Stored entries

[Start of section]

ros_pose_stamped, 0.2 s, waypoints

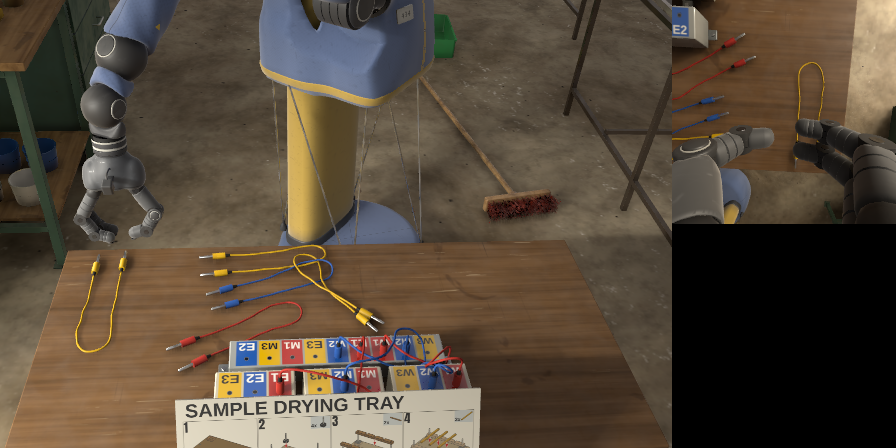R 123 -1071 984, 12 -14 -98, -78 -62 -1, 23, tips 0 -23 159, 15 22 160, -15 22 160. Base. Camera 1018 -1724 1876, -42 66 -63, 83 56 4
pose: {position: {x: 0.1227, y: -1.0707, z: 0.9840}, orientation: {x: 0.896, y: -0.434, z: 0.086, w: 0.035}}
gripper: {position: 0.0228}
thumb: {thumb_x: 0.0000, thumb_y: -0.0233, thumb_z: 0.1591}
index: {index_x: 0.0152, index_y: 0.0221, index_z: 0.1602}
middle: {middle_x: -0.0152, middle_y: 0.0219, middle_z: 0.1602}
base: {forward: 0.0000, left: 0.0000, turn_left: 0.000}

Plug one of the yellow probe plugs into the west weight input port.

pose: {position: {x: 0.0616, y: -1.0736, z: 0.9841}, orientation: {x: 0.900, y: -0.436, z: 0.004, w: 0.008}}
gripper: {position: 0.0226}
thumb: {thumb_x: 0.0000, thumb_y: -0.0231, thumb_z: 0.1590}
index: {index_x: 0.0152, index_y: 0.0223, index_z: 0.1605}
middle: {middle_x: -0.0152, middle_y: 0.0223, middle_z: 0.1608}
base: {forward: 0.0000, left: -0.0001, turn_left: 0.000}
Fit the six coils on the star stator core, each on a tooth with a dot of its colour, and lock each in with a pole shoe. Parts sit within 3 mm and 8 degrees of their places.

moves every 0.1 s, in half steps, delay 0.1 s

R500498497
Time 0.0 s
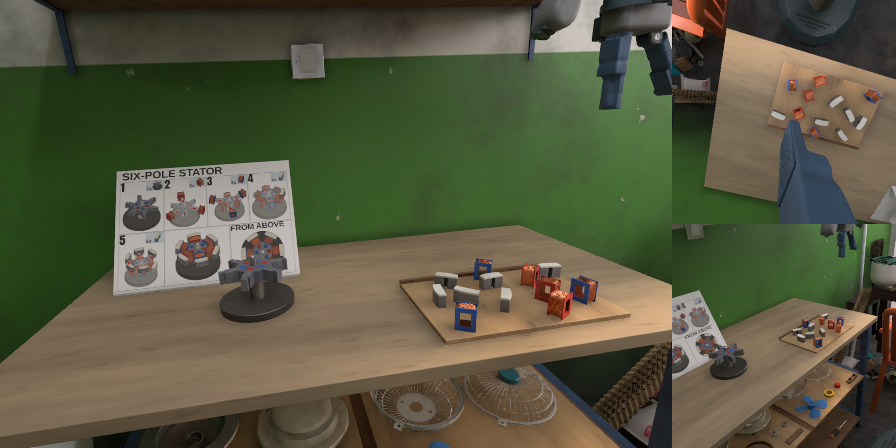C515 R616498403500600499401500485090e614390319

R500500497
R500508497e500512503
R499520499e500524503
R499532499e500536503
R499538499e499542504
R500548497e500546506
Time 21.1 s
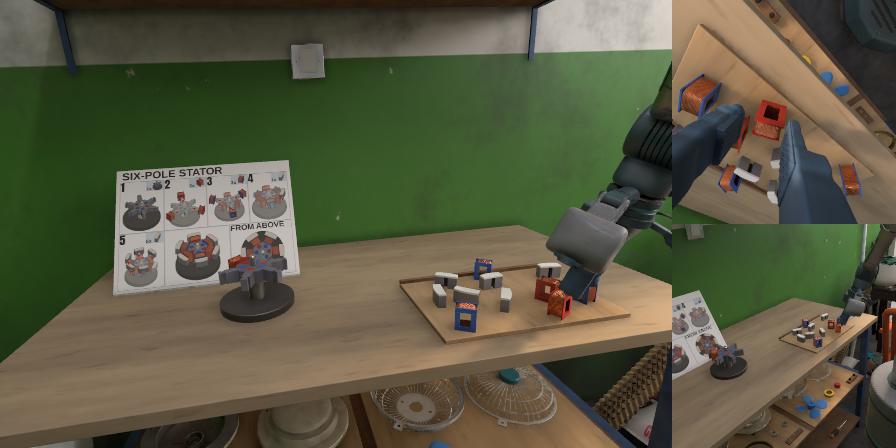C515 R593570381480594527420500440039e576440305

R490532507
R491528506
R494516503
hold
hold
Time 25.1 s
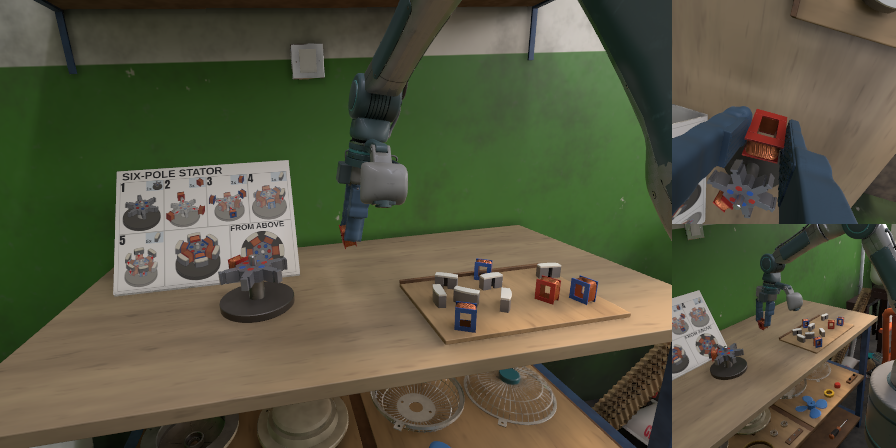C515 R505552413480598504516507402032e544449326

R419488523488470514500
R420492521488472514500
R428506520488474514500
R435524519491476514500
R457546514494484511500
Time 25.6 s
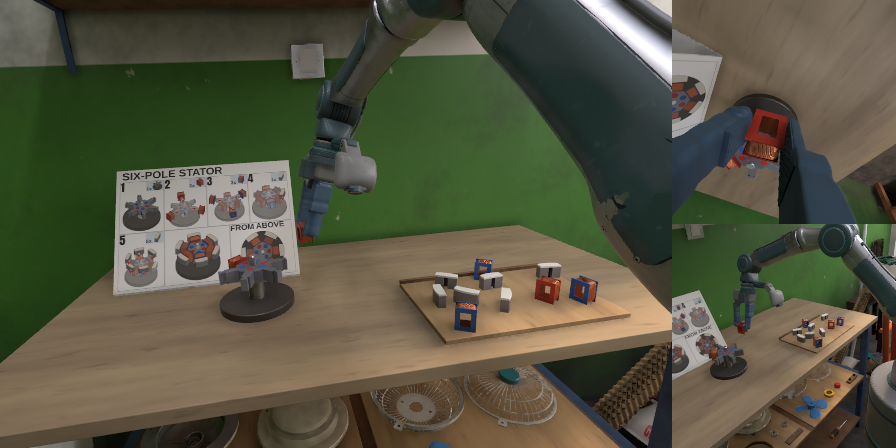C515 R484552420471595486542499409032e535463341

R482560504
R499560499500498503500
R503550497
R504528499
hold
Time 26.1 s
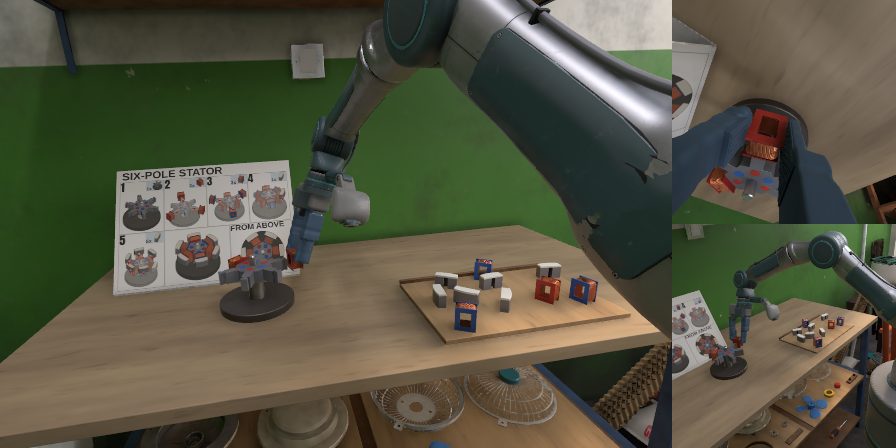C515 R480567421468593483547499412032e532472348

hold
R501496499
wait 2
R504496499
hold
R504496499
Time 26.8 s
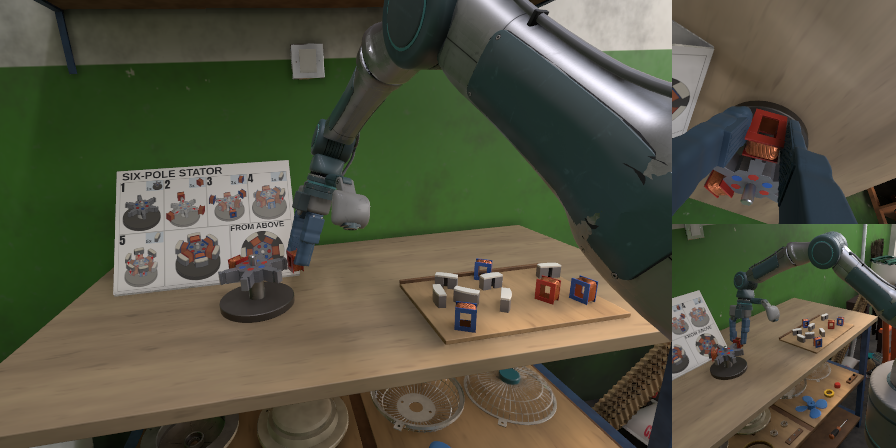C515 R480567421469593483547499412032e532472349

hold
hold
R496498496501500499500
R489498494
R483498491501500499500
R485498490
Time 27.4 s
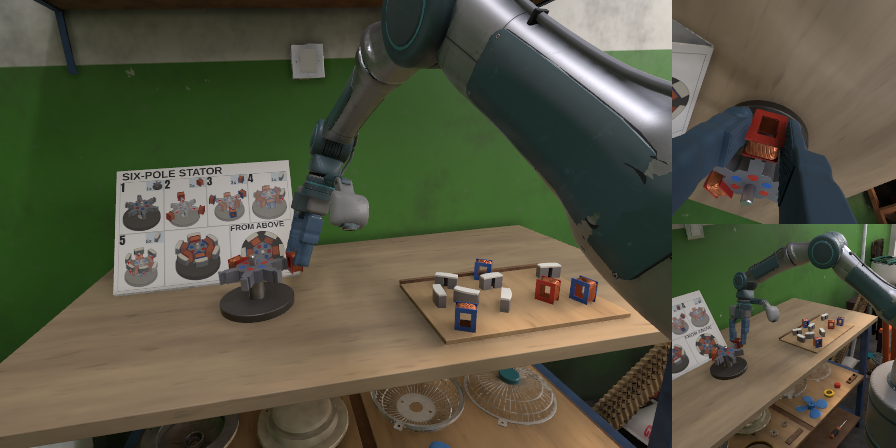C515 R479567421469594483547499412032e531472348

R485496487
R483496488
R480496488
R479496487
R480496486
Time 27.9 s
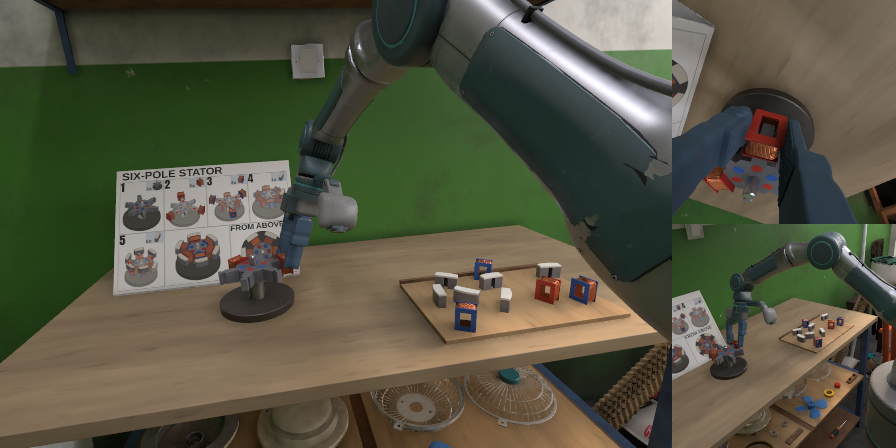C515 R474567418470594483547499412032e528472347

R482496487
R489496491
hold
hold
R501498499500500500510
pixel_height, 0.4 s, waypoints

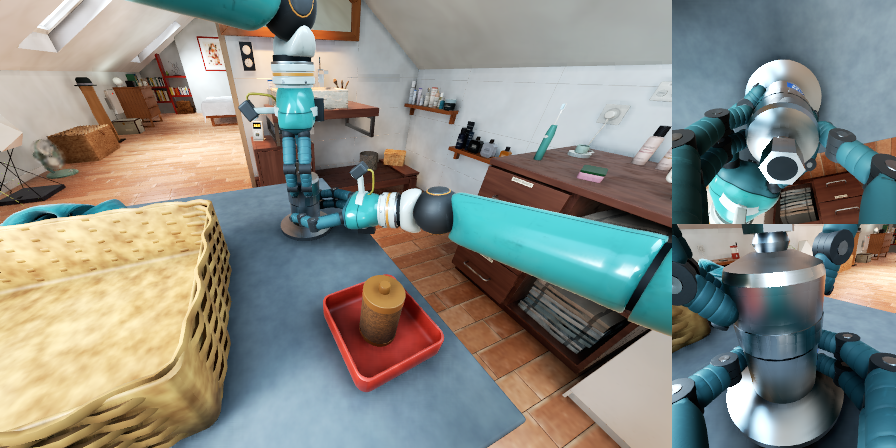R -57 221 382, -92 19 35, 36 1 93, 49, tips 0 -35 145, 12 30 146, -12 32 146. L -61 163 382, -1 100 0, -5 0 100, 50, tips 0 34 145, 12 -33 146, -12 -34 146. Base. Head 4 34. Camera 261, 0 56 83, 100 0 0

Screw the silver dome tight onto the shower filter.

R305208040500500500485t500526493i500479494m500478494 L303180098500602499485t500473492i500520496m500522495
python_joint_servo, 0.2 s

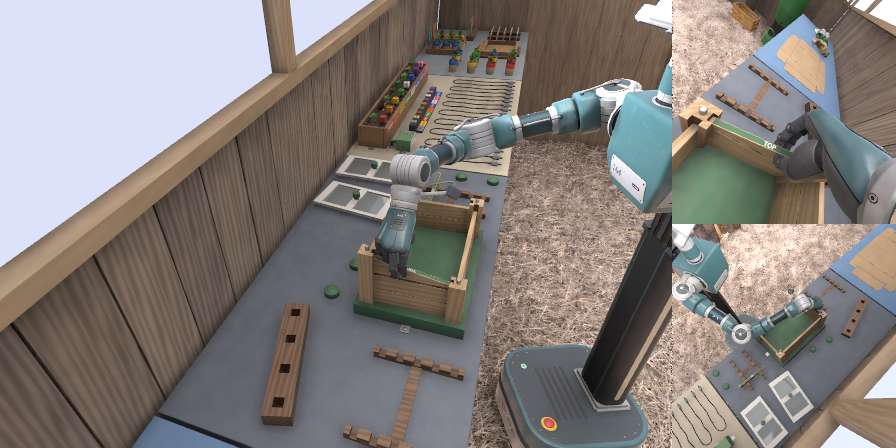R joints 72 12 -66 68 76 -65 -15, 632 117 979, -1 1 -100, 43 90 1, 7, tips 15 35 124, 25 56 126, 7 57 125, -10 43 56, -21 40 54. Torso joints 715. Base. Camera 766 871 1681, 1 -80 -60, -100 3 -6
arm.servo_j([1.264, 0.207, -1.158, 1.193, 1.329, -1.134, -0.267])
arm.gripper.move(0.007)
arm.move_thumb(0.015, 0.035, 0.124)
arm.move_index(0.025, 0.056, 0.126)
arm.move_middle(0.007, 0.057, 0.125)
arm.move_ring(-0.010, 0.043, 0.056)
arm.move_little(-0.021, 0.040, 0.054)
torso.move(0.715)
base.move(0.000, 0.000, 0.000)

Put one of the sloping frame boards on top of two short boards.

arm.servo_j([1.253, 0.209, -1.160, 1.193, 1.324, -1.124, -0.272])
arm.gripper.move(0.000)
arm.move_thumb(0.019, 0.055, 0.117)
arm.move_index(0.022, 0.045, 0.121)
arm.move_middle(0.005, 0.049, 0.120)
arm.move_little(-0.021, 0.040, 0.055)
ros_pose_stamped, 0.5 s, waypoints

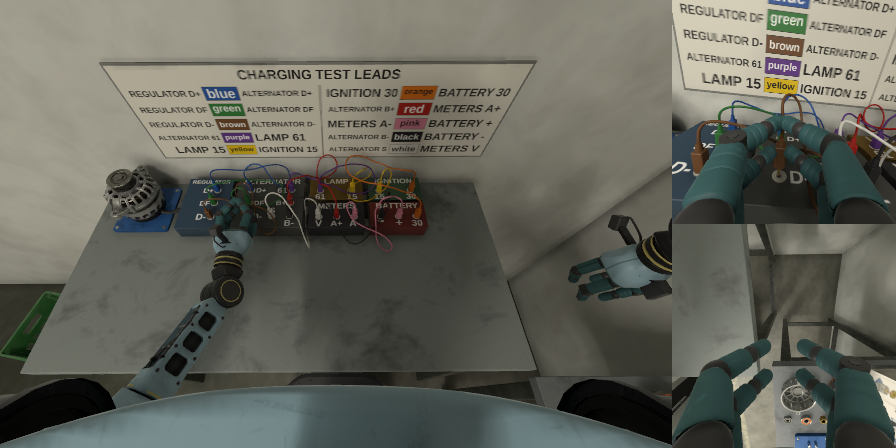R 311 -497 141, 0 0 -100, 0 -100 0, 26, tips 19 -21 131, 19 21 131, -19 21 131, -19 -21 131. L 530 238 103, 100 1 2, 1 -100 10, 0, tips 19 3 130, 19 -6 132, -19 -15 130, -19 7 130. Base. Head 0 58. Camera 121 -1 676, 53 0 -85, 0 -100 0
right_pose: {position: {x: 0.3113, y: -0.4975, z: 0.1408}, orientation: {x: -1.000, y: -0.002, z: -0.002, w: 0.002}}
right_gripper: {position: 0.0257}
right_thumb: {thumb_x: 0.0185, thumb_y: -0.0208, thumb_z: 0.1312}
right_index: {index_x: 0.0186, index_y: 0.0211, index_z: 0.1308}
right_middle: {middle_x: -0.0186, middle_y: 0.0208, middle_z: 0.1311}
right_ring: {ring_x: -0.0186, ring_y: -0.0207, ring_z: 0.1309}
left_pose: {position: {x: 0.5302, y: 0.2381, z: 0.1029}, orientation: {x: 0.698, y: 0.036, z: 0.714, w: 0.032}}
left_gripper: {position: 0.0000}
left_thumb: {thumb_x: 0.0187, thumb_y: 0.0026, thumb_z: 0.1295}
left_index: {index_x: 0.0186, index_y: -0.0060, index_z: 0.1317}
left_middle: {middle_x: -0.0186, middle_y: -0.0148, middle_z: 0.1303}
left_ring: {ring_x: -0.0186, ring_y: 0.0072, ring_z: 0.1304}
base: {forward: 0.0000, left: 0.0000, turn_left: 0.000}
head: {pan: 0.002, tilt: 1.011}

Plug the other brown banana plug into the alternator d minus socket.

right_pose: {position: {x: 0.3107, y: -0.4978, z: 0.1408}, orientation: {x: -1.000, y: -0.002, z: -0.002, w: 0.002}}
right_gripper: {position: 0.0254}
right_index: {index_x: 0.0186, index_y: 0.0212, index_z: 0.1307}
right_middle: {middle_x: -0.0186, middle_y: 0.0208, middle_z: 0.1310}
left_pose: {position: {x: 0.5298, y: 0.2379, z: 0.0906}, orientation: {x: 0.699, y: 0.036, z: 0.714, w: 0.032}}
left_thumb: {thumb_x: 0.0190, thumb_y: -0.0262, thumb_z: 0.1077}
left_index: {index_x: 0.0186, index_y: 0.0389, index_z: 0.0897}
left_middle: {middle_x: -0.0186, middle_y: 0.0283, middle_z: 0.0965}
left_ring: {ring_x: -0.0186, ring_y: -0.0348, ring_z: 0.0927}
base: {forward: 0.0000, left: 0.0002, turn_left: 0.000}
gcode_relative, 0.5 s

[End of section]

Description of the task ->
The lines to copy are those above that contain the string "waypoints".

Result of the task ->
ros_pose_stamped, 0.2 s, waypoints
pixel_height, 0.4 s, waypoints
ros_pose_stamped, 0.5 s, waypoints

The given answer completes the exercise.